Allerdings kann, je nach Richtung, ein unterschiedliches Magnetisierungsverhalten gemessen werden. Ein Eiseneinkristall erreicht seine Sättigungsmagnetisierung recht schnell, wenn er entlang seiner Würfelkanten magnetisiert wird. Bei Magnetisierung entlang der Flächendiagonalen wächst die Magnetisierung – verglichen mit obigem Fall – langsamer. Ein ferromagnetischer Einkristall zeigt in verschiedenen Richtungen i. a. verschiedene Magnetisierungskurven. Die magnetische Anisotropie kann durch die Magnetisierungsarbeit gekennzeichnet werden. Beim Eisen ist die Magnetisierungsarbeit entlang der Würfelkanten am geringsten, diese Richtung wird als leichte Richtung bezeichnet. Eisen hat drei leichte und vier schwere Richtungen (entlang der Raumdiagonalen). In Kobalt sind eine leichte (die hexagonale Achse) und unendlich viele schwere Richtungen zu finden.

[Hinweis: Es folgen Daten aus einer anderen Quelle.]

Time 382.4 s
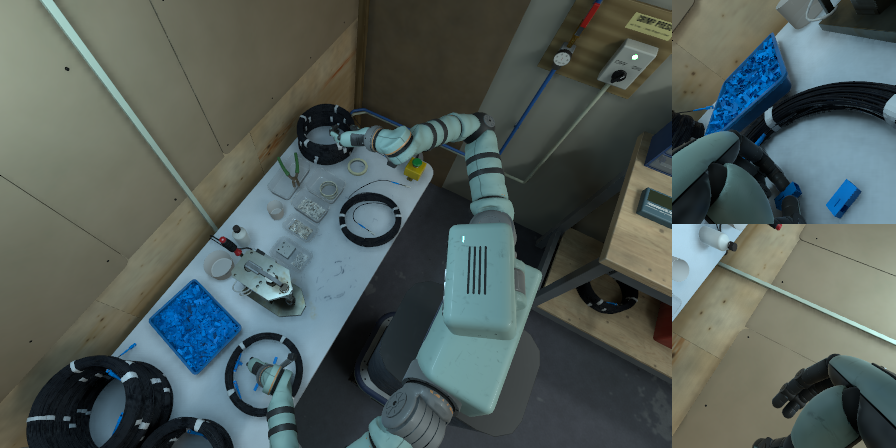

Die magnetische Anisotropieenergie beschreibt die mit der Orientierung der Magnetisierung $ {\vec {M}} $ verbundene Energie. Die Größe der magnetischen Anisotropieenergien liegen mehrere Größenordnungen unter denen der Austauschenergie, die für die spontane kollektive Ordnung der permanenten magnetischen Momente verantwortlich ist. Die entsprechenden Felder liegen bei der Austauschwirkung bei 400-2000 Tesla, während die der Anisotropie bei etwa 0,01 bis 10 T liegen.
Grundsätzlich hat die magnetische Anisotropie ihre Ursachen in zwei physikalischen Wechselwirkungen:
Die Kristallanisotropie wird durch mechanische Spannungen beeinflusst, sog. inverse Magnetostriktion.

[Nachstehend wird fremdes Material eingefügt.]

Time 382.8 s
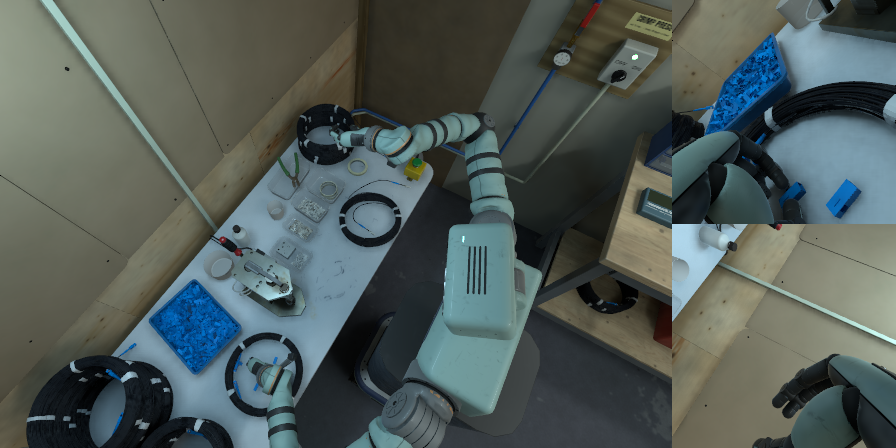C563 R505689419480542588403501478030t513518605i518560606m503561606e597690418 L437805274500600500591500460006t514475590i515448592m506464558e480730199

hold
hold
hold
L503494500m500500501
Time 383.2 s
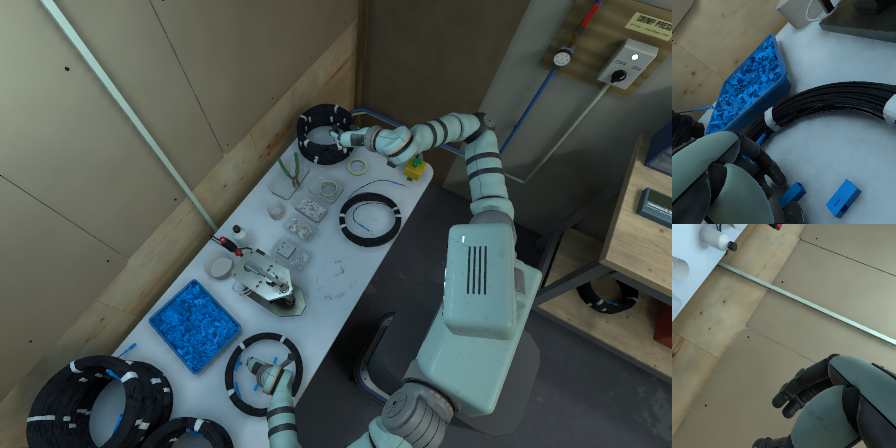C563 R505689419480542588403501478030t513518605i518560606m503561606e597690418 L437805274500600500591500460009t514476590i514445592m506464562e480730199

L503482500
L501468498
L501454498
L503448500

Insbesondere spielt die Spin-Bahn-Kopplung bei der magnetokristallinen Anisotropie eine Rolle, was wegen deren geringer Größe im Vergleich etwa zur Austauschwechselwirkung Schwierigkeiten für die theoretische Ableitung der Anisotropie aus Modellen birgt.[2]

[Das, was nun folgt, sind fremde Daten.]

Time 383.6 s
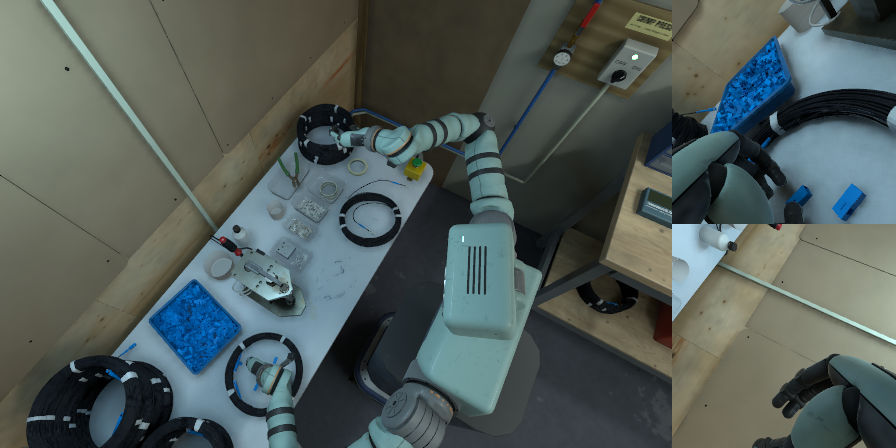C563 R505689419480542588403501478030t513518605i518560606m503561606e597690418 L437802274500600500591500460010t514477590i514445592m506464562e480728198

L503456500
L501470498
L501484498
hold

Herausragende Bedeutung hat die Erforschung der magnetischen Anisotropie in der Entwicklung neuer Festplatten. Immer schnellere Zugriffszeiten und insbesondere immer höhere Speicherdichten werden in näherer Zukunft an das sogenannte paramagnetische Limit (siehe dazu Mooresches Gesetz) führen. Die magnetische Anisotropie kann beispielsweise gezielt dazu eingesetzt werden, um die Stabilität der Bits zu erhöhen (eine Überwindungsenergie, wie sie bei der Anisotropie vorhanden ist, bewirkt immer eine gewisse Stabilität des Systems), die sich bei kleiner werdenden Dimensionen gegenseitig beeinflussen können; Letzteres hätte unerwünschte Informationsverluste zur Folge.
Besonders interessant ist in diesem Zusammenhang die magnetische Dünnschichttechnologie.
Die positive magnetoelastische Anisotropie von Eisen wird genutzt, um oberflächennahe Eigenspannungszustände in Eisenwerkstoffen und Stahlteilen mit dem Barkhausenrauschen aufzufinden.[3]